4. Constructing a Decision Tree is a very quick process since it uses only one feature per node to split the data.

What Is A Decision Tree Algorithm?

A Decision Tree is a Supervised Machine Learning algorithm which looks like an inverted tree, wherein each node represents a predictor variable (feature), the link between the nodes represents a Decision and each leaf node represents an outcome (response variable).

To get a better understanding of a Decision Tree, let’s look at an example:

Let’s say that you hosted a huge party and you want to know how many of your guests were non-vegetarians. To solve this problem, let’s create a simple Decision Tree.

In the above illustration, I’ve created a Decision tree that classifies a guest as either vegetarian or non-vegetarian. Each node represents a predictor variable that will help to conclude whether or not a guest is a non-vegetarian. As you traverse down the tree, you must make decisions at each node, until you reach a dead end.

Now that you know the logic of a Decision Tree, let’s define a set of terms related to a Decision Tree.

Structure Of A Decision Tree

A Decision Tree has the following structure:

• Root Node: The root node is the starting point of a tree. At this point, the first split is performed.
• Internal Nodes: Each internal node represents a decision point (predictor variable) that eventually leads to the prediction of the outcome.
• Leaf/ Terminal Nodes: Leaf nodes represent the final class of the outcome and therefore they’re also called terminating nodes.
• Branches: Branches are connections between nodes, they’re represented as arrows. Each branch represents a response such as yes or no.

So that is the basic structure of a Decision Tree. Now let’s try to understand the workflow of a Decision Tree.

How Does The Decision Tree Algorithm Work?

The Decision Tree Algorithm follows the below steps:

Step 1: Select the feature (predictor variable) that best classifies the data set into the desired classes and assign that feature to the root node.
Step 2: Traverse down from the root node, whilst making relevant decisions at each internal node such that each internal node best classifies the data.
Step 3: Route back to step 1 and repeat until you assign a class to the input data.

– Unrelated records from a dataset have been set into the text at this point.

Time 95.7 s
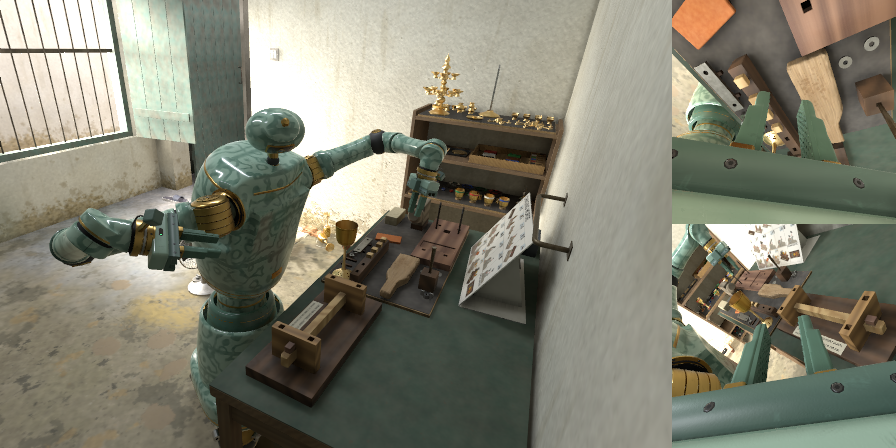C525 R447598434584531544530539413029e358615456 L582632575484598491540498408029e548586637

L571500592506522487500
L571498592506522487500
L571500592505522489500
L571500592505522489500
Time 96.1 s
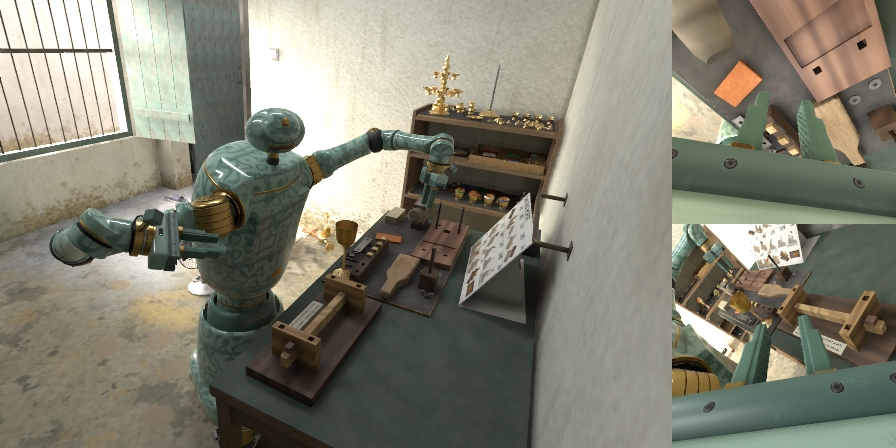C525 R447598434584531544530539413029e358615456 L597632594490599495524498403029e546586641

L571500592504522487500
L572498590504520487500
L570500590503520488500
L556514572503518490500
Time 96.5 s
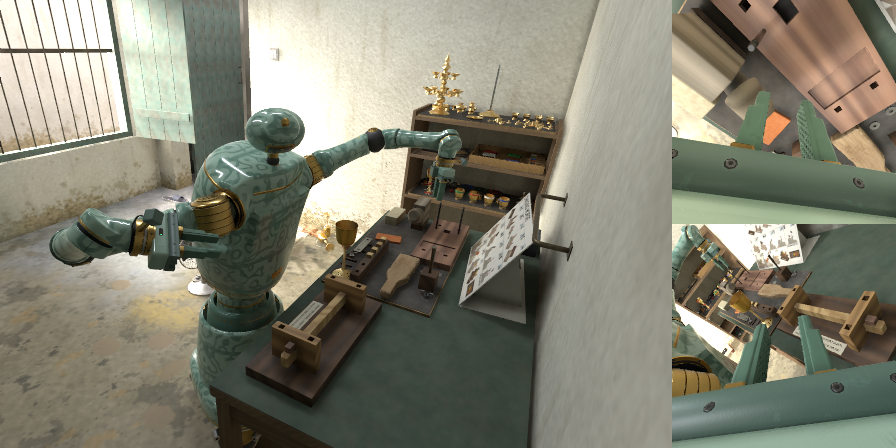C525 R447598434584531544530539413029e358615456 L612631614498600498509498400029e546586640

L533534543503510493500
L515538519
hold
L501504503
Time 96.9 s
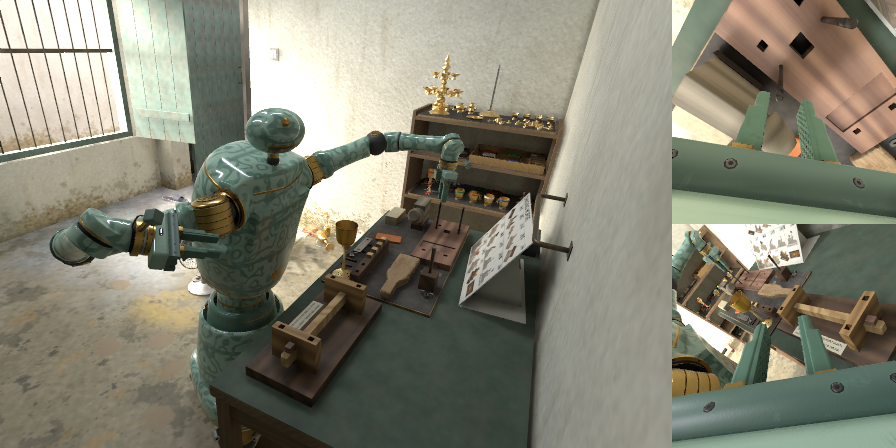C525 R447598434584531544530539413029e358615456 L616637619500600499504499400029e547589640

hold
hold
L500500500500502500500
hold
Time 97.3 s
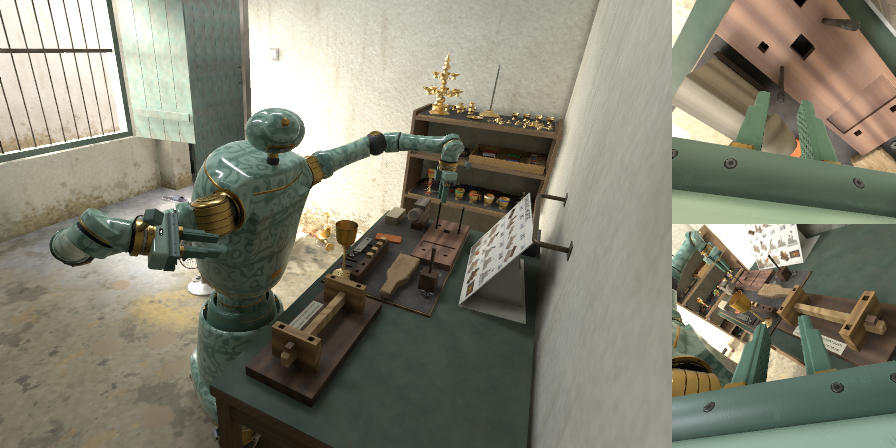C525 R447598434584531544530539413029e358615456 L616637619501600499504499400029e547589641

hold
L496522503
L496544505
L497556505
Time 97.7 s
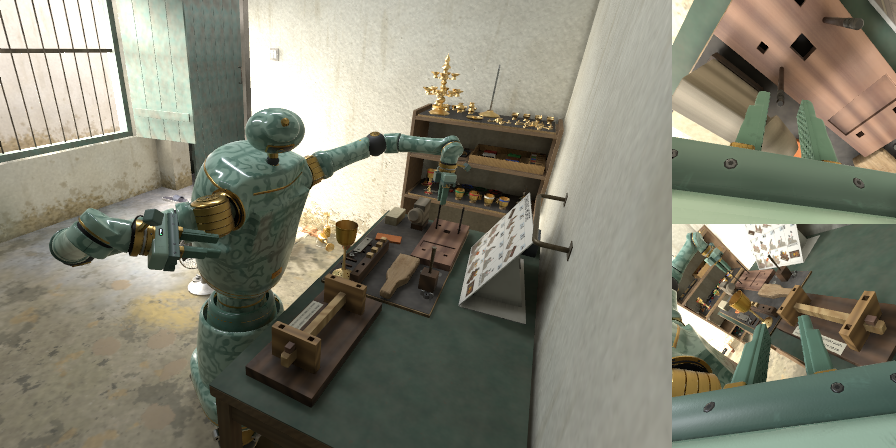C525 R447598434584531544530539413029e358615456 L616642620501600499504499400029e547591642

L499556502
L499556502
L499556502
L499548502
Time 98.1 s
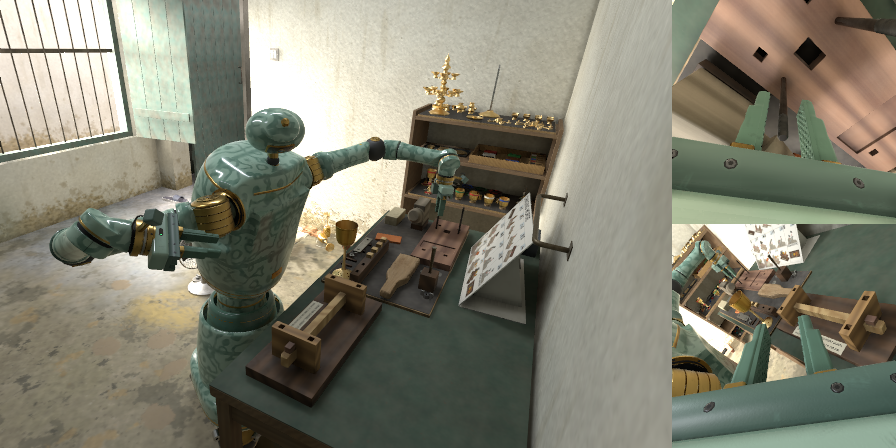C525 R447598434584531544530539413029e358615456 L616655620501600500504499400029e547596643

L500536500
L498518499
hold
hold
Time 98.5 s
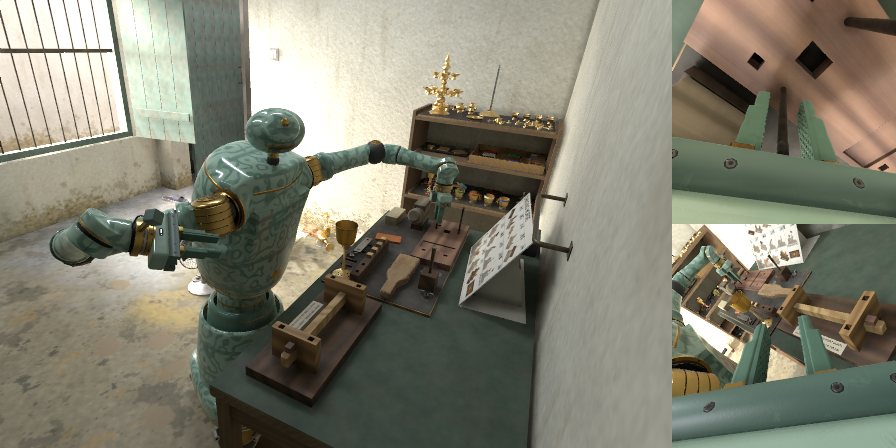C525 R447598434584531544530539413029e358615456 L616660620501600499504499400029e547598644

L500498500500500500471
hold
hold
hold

The above-mentioned steps represent the general workflow of a Decision Tree used for classification purposes.

Now let’s try to understand how a Decision Tree is created.

Build A Decision Tree Using ID3 Algorithm

There are many ways to build a Decision Tree, in this article we’ll be focusing on how the ID3 algorithm is used to create a Decision Tree.

What Is The ID3 Algorithm?

ID3 or the Iterative Dichotomiser 3 algorithm is one of the most effective algorithms used to build a Decision Tree. It uses the concept of Entropy and Information Gain to generate a Decision Tree for a given set of data.

ID3 Algorithm:

The ID3 algorithm follows the below workflow in order to build a Decision Tree:

1. Select Best Attribute (A)
2. Assign A as a decision variable for the root node.
3. For each value of A, build a descendant of the node.
4. Assign classification labels to the leaf node.
5. If data is correctly classified: Stop.
6. Else: Iterate over the tree.

The first step in this algorithm states that we must select the best attribute. What does that mean?

The best attribute (predictor variable) is the one that, separates the data set into different classes, most effectively or it is the feature that best splits the data set.

Now the next question in your head must be, “How do I decide which variable/ feature best splits the data?”

Two measures are used to decide the best attribute:

1. Information Gain
2. Entropy

What Is Entropy?

Entropy measures the impurity or uncertainty present in the data. It is used to decide how a Decision Tree can split the data.

Equation For Entropy:

What Is Information Gain?

Information Gain (IG) is the most significant measure used to build a Decision Tree. It indicates how much “information” a particular feature/ variable gives us about the final outcome.

Information Gain is important because it used to choose the variable that best splits the data at each node of a Decision Tree. The variable with the highest IG is used to split the data at the root node.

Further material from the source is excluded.